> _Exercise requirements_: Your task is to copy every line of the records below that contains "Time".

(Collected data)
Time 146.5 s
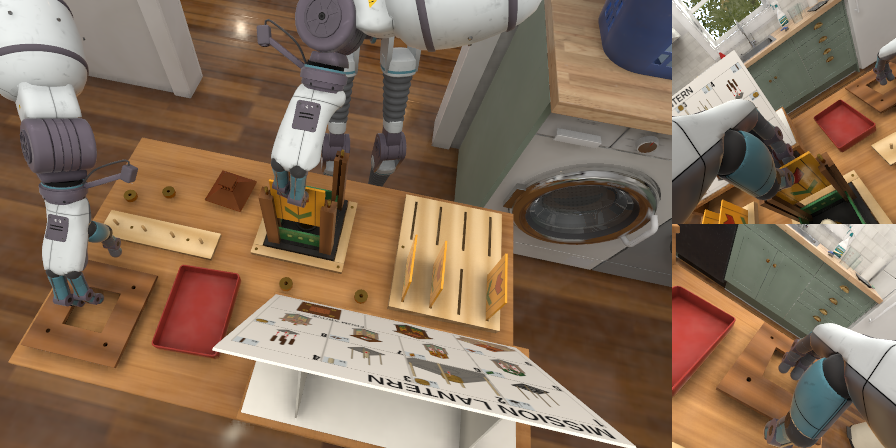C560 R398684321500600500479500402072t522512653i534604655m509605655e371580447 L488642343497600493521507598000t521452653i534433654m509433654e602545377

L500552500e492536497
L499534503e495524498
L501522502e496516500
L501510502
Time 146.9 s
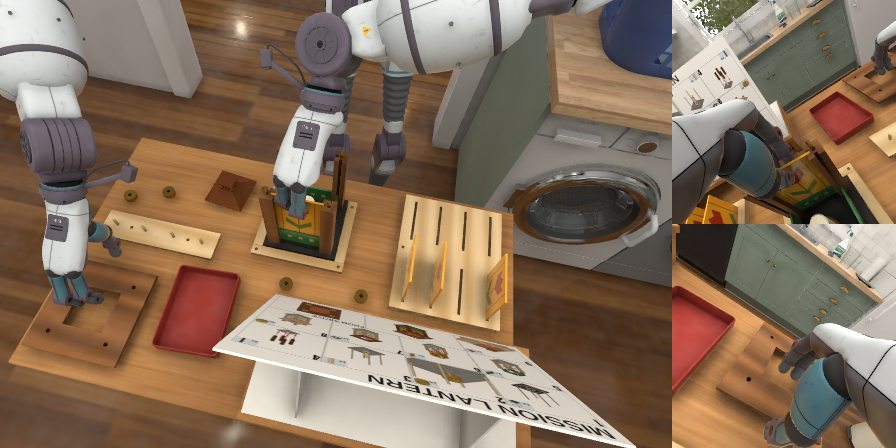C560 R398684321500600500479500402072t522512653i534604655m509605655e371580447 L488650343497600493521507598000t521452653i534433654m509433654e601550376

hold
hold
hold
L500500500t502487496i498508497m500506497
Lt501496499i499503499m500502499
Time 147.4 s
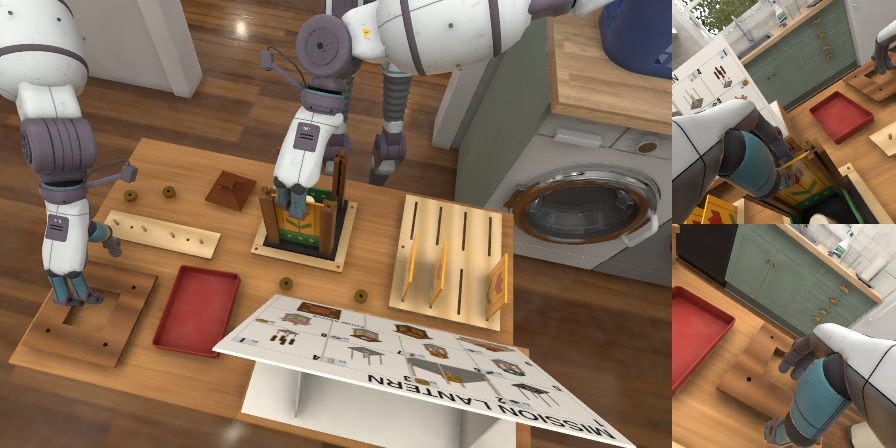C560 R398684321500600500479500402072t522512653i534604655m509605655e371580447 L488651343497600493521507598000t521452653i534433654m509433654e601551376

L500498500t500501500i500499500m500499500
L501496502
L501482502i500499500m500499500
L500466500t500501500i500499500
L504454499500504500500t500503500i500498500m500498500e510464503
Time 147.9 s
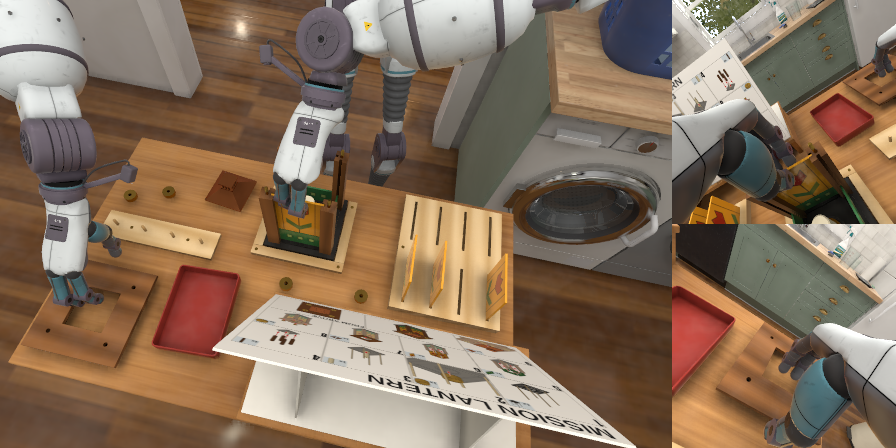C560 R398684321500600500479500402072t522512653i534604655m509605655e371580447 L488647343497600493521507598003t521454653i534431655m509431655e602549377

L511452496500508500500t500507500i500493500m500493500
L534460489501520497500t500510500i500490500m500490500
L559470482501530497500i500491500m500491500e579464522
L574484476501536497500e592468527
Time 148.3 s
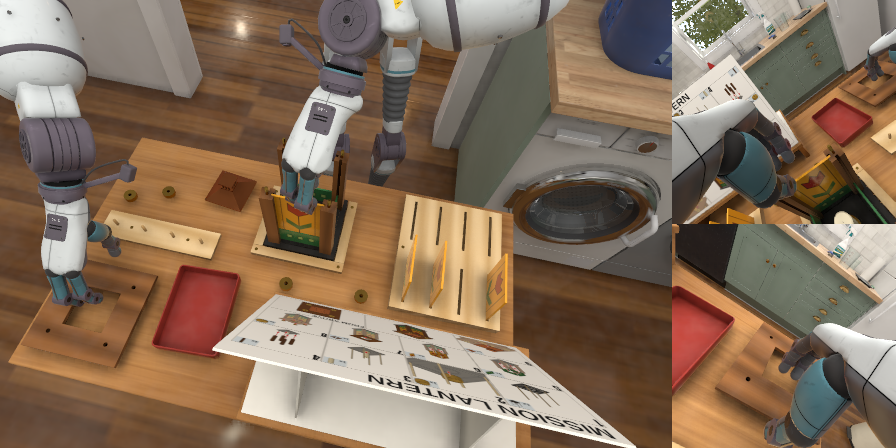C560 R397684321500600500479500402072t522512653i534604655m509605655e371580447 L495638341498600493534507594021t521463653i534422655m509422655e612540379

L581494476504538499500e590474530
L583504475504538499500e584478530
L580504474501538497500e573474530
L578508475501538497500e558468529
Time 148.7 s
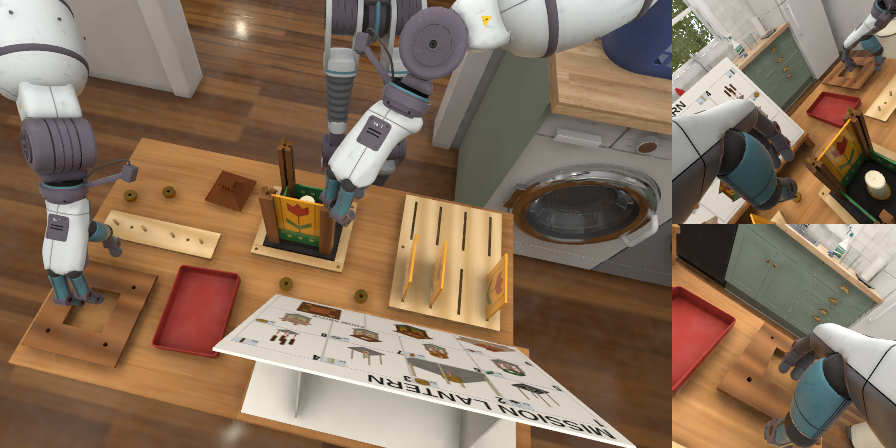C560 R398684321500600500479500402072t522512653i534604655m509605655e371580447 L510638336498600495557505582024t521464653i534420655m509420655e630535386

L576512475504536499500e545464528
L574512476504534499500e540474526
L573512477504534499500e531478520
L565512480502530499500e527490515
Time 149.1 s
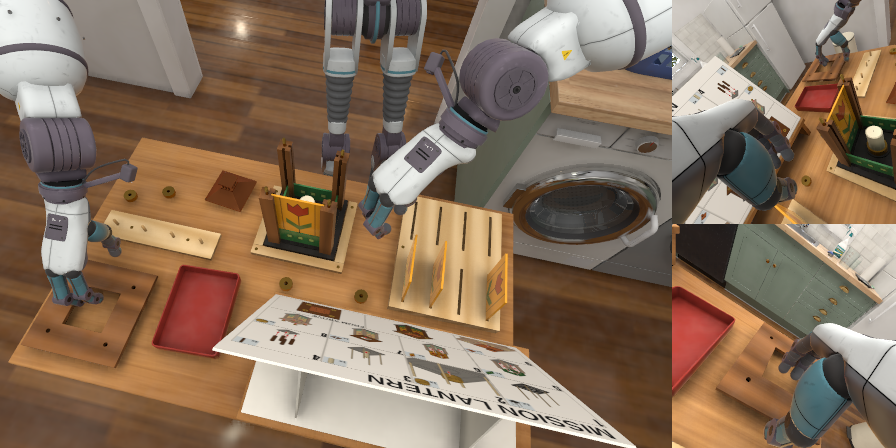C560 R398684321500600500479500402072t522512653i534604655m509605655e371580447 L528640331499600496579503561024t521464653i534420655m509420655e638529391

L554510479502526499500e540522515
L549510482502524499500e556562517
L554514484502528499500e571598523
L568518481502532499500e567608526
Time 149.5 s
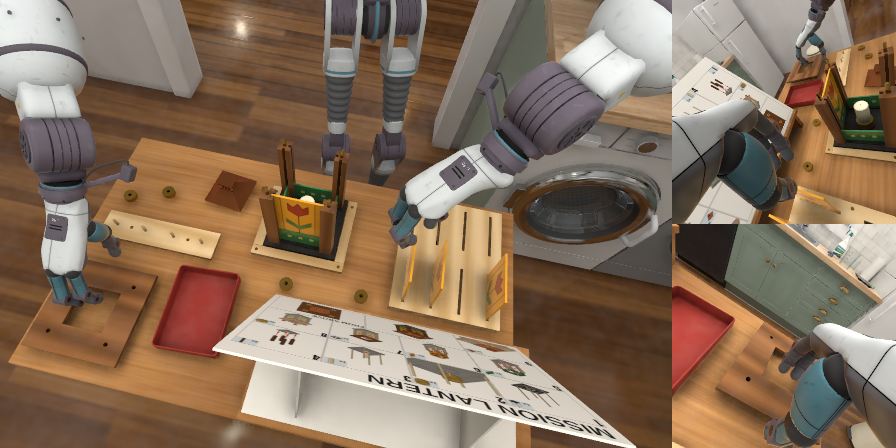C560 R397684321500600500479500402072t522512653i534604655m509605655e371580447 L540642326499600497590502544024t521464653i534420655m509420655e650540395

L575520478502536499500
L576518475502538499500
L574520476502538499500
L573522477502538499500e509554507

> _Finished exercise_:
Time 146.5 s
Time 146.9 s
Time 147.4 s
Time 147.9 s
Time 148.3 s
Time 148.7 s
Time 149.1 s
Time 149.5 s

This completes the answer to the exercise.